Rousseau's Garden
LIU ENZHAO

From June 12 to July 31, 2016, Tong Gallery+Projects will present you Liu Enzhao's solo exhibition: Rousseau's garden. His latest oil paintings of "Constellation Series" and "Rousseau's Garden Series" will be exhibited soon. 


Liu Enzhao's recent painting creation continues to create pictures with the theme of flowers and birds, animals, jungle and starry sky. The magnificent colours, strong brush strokes, and naive imagination create a fantasy world full of profound beauty. Painting is a pleasant life experience for him from being close to nature to starting a fantasy journey. The seven-year study tour of the Central Academy of Fine Arts, on the one hand, allowed him to practice solid and profound realistic skills, and on the other hand, he also took a firm step in the creative process of constantly examining himself and using painting to find spiritual demands. As his graduate graduation work, Hundred Birds stood out in the graduation exhibition, won the Excellent Award and participated in the Excellent Graduation Works Exhibition of Thousand Miles. In this work, he fills the whole picture with almost flattened treatment. The dense branches and leaves of different shapes grow naturally. A wide variety of birds from different countries, regions and climatic conditions live here. Some live in pairs, some play with each other, some dance, some attract their throats, and some Building a love nest together, there are also people who look at it. The scattered perspective in traditional Chinese painting is flexibly used by artists. The viewer's eyes are mobilised, and we must constantly move the perspective to see the details of each colour one by one. If the Hundred Birds and his previous works are mainly influenced by the domestic cultural environment, then his experience of going to the Pennsylvania Academy of Fine Arts in the United States after graduation will certainly add a new source to his creation. 

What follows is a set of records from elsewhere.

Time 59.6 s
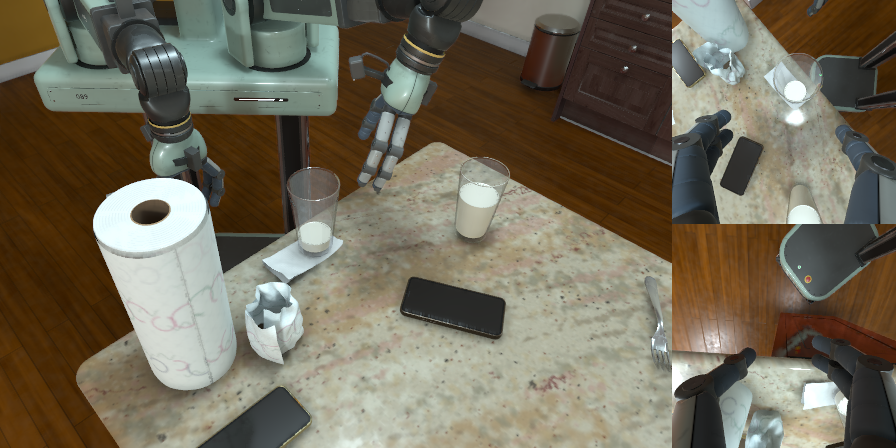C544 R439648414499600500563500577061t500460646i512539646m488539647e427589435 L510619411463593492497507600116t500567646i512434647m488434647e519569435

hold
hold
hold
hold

The upcoming "Rousseau's Garden Series" will be reflected in this exhibition. The artist continues to use the layout of traditional Chinese paintings to organise the picture. The lifelike peacock, which occupies a large space on the left side, does not affect the audience not to pay attention to the owl that has no movement in the middle of the picture. When we are a little nervous about the two birds that are biting, the red eyes in the background will become cold. The use of pure and bright colours in a large area is the direct impact of the foreign artistic environment reflected in the picture. Rather than continuing to reconstruct the artistic conception of Henry Rousseau's jungle painting, the artist is trying to find a path to the opposite side.